We frequently supplement findings from these advanced imaging modalities with cerebrospinal fluid analysis to confirm atypical Alzheimer’s disease (e.g., early onset, atypical clinical syndrome) and to diagnose rare neurological disorders such as paraneoplastic and prion disease. Imaging findings are frequently integrated in many of the 25-plus active clinical trials in the Lou Ruvo Center for Brain Health research program. Distinctive offerings include clinical trials in pre-symptomatic at-risk patients, repurposing of medications, and treatments for non-Alzheimer’s dementias such as Lewy body disease.

Epilepsy

At Cleveland Clinic’s Epilepsy Center, one recent success with MRI volumetric analysis has been achieved in the diagnosis prediction of patients with epilepsy and Rasmussen’s encephalitis (RE).5 Over the past decade, MRI has become an increasingly important tool in the diagnosis of RE, as well as in assessing disease progression and therapeutic effectiveness. We set out to examine how volumetric measures can help predict RE — i.e., whether the extent of atrophy on MRI can be quantified to predict the probability that a patient with suspected RE truly has RE.

In our study, we included 42 MRI scans from a group of pediatric patients with RE, and performed automated MRI volumetric measurements (one example is shown in Figure 3). Ratios of volumes from the affected hemisphere divided by those from the unaffected hemisphere (such as interhemispheric ratio) were used as input to a logistic regression classifier that was trained to separate patients from controls.

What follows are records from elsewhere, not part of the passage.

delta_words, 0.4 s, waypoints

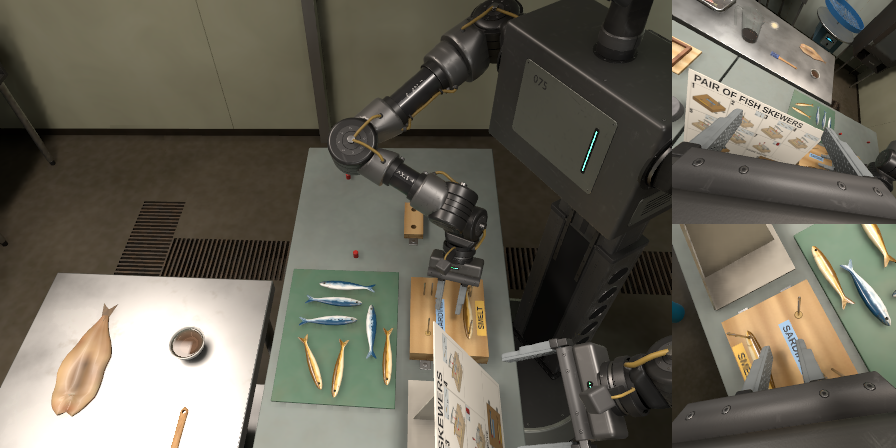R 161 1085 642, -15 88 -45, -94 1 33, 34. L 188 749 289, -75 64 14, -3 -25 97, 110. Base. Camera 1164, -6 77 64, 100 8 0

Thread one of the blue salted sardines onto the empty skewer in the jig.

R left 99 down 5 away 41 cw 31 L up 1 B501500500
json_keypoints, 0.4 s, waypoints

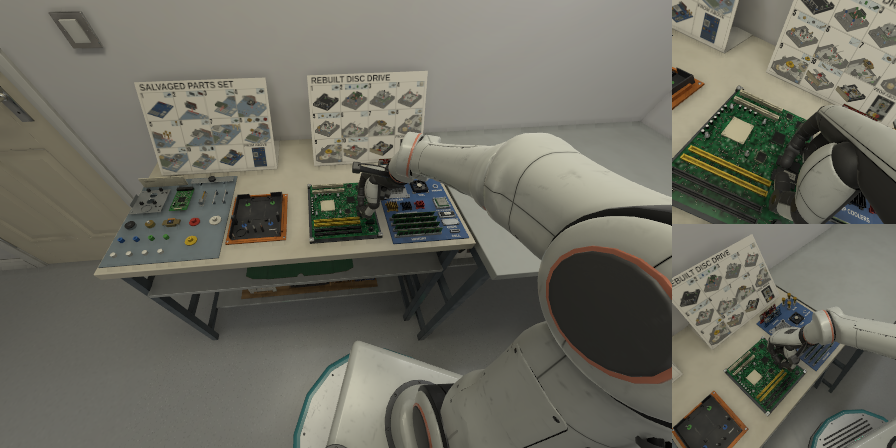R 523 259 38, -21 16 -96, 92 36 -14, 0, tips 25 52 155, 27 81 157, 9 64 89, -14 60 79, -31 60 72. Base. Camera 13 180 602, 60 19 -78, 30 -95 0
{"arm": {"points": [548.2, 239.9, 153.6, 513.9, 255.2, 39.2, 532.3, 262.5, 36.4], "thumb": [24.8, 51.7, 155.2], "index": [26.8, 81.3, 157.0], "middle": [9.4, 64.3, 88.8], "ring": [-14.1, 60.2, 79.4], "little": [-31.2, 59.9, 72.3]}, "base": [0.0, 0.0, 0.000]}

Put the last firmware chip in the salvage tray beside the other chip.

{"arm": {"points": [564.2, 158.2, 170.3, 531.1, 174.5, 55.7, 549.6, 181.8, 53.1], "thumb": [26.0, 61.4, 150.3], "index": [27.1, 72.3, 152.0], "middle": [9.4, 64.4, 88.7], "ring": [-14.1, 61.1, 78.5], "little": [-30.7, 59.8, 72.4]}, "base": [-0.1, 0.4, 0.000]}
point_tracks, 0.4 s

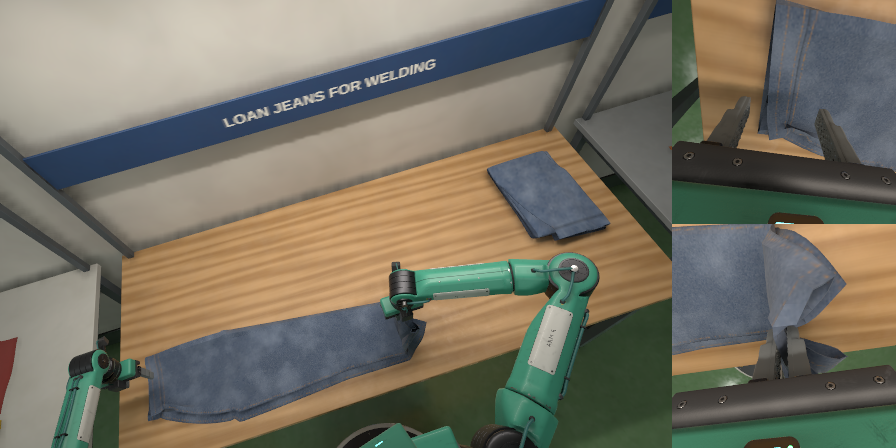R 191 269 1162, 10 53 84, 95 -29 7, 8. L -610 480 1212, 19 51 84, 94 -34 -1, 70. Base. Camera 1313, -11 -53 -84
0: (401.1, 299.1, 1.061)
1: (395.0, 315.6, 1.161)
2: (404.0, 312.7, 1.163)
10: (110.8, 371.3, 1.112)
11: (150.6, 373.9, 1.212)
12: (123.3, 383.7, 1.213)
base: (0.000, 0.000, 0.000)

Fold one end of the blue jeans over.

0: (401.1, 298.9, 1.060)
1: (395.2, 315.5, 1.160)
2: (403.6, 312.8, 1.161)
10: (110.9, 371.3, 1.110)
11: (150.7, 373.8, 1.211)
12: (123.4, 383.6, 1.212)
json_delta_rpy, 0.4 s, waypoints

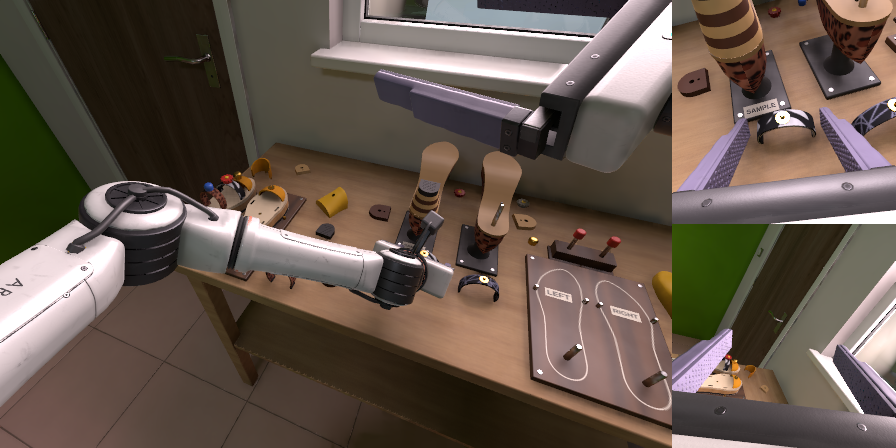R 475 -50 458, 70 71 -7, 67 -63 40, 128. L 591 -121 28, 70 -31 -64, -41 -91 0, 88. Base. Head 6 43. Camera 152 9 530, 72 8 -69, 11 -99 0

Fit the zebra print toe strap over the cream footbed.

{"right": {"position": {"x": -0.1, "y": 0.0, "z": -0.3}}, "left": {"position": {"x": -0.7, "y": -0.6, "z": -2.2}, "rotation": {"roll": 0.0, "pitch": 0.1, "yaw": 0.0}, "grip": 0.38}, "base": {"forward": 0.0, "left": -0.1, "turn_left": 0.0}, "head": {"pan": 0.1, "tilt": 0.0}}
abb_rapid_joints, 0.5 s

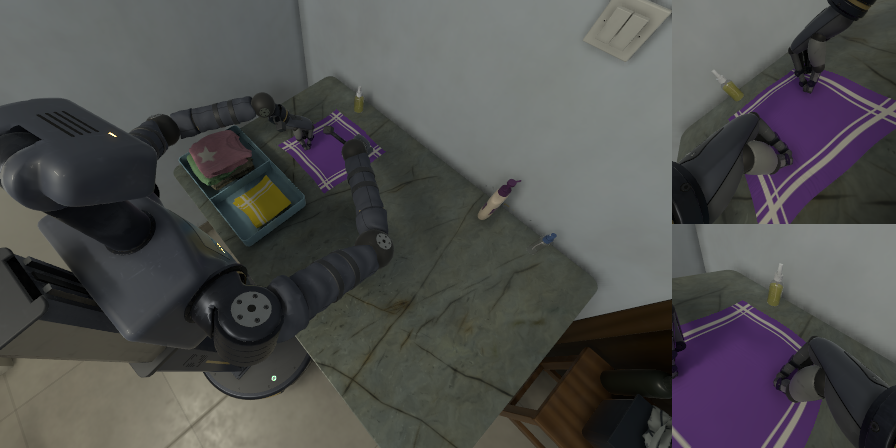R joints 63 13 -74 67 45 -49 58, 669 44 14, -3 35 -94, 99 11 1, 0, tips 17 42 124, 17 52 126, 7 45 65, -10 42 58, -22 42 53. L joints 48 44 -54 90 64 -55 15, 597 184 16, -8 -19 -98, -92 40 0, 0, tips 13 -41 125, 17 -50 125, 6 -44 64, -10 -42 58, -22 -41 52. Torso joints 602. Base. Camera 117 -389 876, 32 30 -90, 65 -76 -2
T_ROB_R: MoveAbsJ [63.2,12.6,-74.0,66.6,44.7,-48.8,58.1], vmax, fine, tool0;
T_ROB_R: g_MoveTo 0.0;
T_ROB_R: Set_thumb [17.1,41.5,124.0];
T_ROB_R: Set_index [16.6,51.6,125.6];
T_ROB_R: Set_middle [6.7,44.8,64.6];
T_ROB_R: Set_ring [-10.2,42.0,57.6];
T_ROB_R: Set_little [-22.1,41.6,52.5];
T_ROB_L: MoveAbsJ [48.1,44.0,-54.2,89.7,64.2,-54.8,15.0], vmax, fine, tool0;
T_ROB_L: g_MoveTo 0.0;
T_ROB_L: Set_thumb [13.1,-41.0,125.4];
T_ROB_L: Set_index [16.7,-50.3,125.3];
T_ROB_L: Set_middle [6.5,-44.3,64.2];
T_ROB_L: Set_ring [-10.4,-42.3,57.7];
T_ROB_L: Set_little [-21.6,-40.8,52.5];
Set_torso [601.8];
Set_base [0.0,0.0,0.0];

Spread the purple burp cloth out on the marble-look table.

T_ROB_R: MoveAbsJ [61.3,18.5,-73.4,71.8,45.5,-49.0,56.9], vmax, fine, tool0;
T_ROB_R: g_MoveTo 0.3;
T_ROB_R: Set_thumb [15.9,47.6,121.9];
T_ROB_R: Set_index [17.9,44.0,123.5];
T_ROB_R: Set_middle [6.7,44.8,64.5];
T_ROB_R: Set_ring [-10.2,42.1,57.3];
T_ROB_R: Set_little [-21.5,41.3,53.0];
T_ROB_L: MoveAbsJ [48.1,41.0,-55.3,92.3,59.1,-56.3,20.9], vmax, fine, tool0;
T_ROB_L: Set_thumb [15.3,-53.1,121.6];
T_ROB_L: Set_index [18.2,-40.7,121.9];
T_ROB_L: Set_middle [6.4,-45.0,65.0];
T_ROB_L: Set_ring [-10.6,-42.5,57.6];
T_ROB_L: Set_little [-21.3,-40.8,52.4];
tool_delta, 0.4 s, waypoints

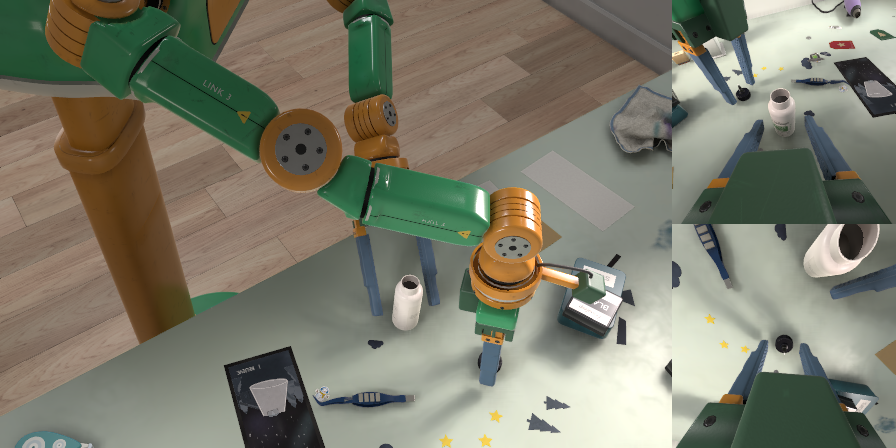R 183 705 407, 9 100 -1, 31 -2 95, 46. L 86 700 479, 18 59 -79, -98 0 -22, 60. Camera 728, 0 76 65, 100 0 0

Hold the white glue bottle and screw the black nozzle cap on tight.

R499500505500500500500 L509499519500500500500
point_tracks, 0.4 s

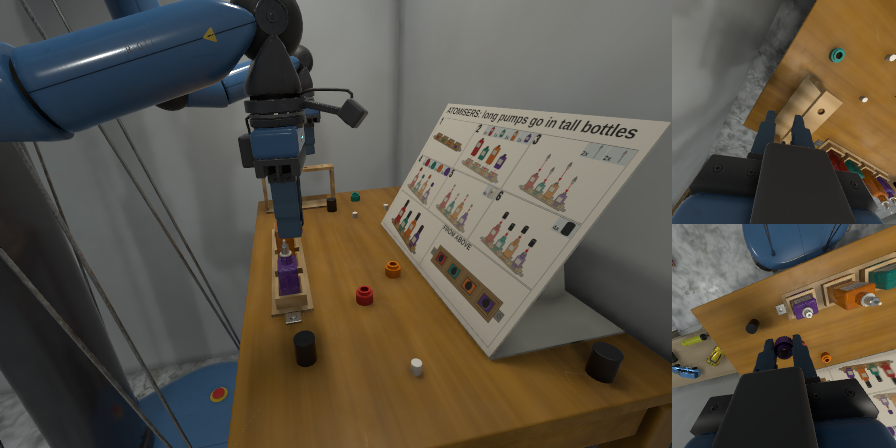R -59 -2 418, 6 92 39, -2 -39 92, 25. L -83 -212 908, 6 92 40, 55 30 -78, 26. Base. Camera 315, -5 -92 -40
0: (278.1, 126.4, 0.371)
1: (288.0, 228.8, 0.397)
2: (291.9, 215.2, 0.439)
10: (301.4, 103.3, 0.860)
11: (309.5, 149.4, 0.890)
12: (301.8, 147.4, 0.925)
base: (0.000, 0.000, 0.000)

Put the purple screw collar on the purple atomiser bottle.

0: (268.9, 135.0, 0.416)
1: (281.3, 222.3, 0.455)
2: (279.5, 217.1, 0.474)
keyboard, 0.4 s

Figure 3. Serial MRIs from a patient with Rasmussen’s encephalitis (RE) — taken at age 10 (top row) and age 17 (bottom row) — and the corresponding volumetric analysis results from BrainSuite software (brainsuite.org). The MRI scans in the left column are T1w images that were used as input to the analysis. Automatic segmentation results are shown on the right; different colors denote different brain anatomical regions. Pronounced atrophy can be observed at the perisylvian region. The interhemispheric ratio showed a marked decrease from 0.79 to 0.70 over the course of seven years of disease. Republished with permission of the American Society of Neuroradiology from Wang et al.,5 AJNR Am J Neuroradiol. 2016;37:2348-2355, ©2016; permission conveyed through Copyright Clearance Center Inc.

Our study showed that automated quantitative volumetric analysis provides accurate separation of RE patients from normal controls and non-RE epilepsy patients (Figure 4) and thus may assist in the diagnosis of RE.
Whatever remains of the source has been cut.